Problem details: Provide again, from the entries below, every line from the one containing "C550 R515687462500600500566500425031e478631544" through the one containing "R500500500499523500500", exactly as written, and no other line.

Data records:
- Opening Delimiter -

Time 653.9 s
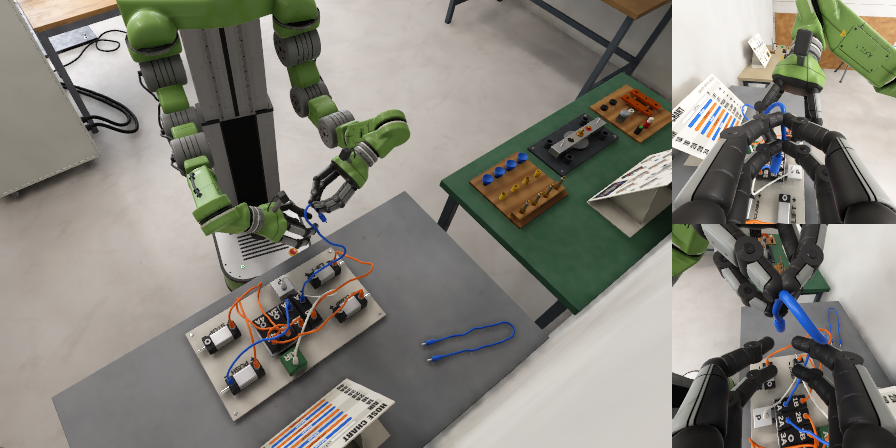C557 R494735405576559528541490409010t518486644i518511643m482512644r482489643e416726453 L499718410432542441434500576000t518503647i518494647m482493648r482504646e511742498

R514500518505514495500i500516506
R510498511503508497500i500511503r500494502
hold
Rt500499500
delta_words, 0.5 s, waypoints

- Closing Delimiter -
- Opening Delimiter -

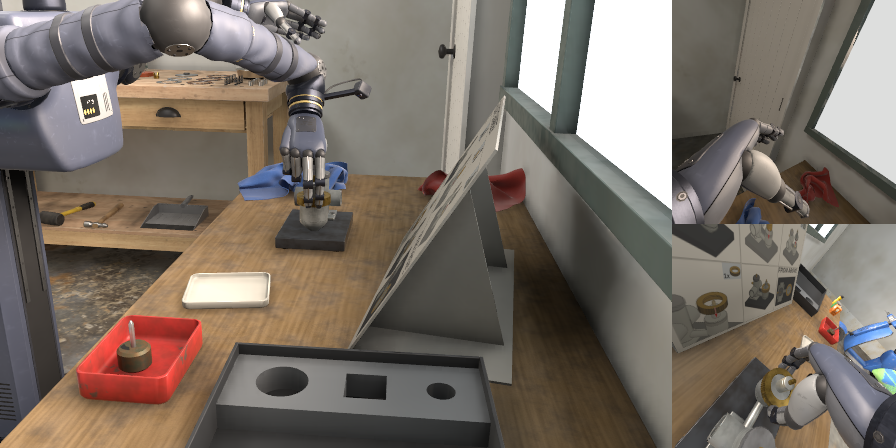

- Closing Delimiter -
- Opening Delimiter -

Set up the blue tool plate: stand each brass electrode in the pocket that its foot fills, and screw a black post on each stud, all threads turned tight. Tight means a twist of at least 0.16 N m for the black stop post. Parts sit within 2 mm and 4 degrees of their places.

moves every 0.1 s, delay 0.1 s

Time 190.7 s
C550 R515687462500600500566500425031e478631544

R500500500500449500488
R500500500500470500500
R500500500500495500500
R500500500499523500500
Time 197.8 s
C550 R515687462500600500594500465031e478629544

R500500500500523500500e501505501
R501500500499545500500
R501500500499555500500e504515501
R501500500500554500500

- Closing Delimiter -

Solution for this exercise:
C550 R515687462500600500566500425031e478631544

R500500500500449500488
R500500500500470500500
R500500500500495500500
R500500500499523500500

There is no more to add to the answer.